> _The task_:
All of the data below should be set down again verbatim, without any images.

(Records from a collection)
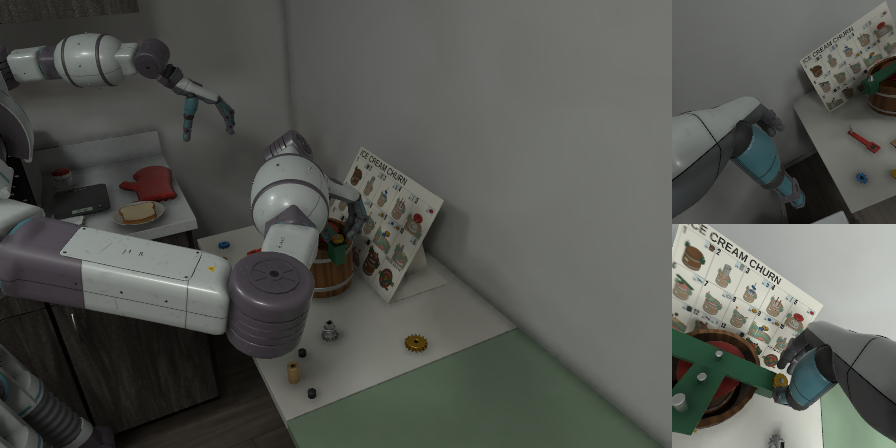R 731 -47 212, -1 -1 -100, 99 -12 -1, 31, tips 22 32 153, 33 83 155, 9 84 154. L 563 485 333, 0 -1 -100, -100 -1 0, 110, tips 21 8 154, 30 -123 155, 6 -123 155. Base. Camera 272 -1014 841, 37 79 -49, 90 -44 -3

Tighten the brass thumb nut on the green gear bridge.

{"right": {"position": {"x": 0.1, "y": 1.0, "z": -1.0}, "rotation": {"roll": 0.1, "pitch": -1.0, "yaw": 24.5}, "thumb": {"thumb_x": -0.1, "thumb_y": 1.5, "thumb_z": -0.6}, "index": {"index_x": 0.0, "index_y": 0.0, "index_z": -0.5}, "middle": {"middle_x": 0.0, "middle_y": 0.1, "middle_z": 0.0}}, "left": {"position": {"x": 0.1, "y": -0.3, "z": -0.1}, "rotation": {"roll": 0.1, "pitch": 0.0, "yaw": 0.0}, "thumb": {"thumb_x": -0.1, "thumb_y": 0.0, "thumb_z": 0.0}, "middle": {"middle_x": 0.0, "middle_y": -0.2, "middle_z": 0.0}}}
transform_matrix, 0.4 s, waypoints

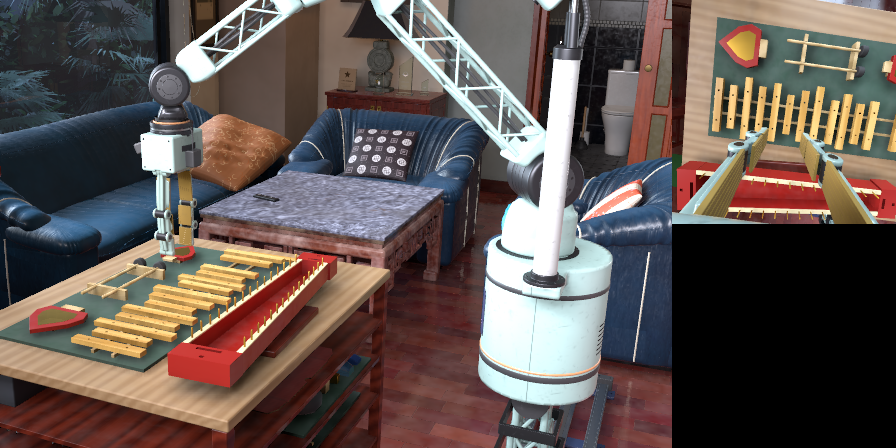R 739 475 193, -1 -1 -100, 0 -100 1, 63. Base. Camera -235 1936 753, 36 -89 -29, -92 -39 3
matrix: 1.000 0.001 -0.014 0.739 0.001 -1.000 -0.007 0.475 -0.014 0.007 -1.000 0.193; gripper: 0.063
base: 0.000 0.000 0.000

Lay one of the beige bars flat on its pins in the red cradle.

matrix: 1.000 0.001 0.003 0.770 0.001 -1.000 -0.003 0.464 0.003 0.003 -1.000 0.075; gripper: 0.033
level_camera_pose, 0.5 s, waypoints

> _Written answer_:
R 731 -47 212, -1 -1 -100, 99 -12 -1, 31, tips 22 32 153, 33 83 155, 9 84 154. L 563 485 333, 0 -1 -100, -100 -1 0, 110, tips 21 8 154, 30 -123 155, 6 -123 155. Base. Camera 272 -1014 841, 37 79 -49, 90 -44 -3

Tighten the brass thumb nut on the green gear bridge.

{"right": {"position": {"x": 0.1, "y": 1.0, "z": -1.0}, "rotation": {"roll": 0.1, "pitch": -1.0, "yaw": 24.5}, "thumb": {"thumb_x": -0.1, "thumb_y": 1.5, "thumb_z": -0.6}, "index": {"index_x": 0.0, "index_y": 0.0, "index_z": -0.5}, "middle": {"middle_x": 0.0, "middle_y": 0.1, "middle_z": 0.0}}, "left": {"position": {"x": 0.1, "y": -0.3, "z": -0.1}, "rotation": {"roll": 0.1, "pitch": 0.0, "yaw": 0.0}, "thumb": {"thumb_x": -0.1, "thumb_y": 0.0, "thumb_z": 0.0}, "middle": {"middle_x": 0.0, "middle_y": -0.2, "middle_z": 0.0}}}
transform_matrix, 0.4 s, waypoints

R 739 475 193, -1 -1 -100, 0 -100 1, 63. Base. Camera -235 1936 753, 36 -89 -29, -92 -39 3
matrix: 1.000 0.001 -0.014 0.739 0.001 -1.000 -0.007 0.475 -0.014 0.007 -1.000 0.193; gripper: 0.063
base: 0.000 0.000 0.000

Lay one of the beige bars flat on its pins in the red cradle.

matrix: 1.000 0.001 0.003 0.770 0.001 -1.000 -0.003 0.464 0.003 0.003 -1.000 0.075; gripper: 0.033
level_camera_pose, 0.5 s, waypoints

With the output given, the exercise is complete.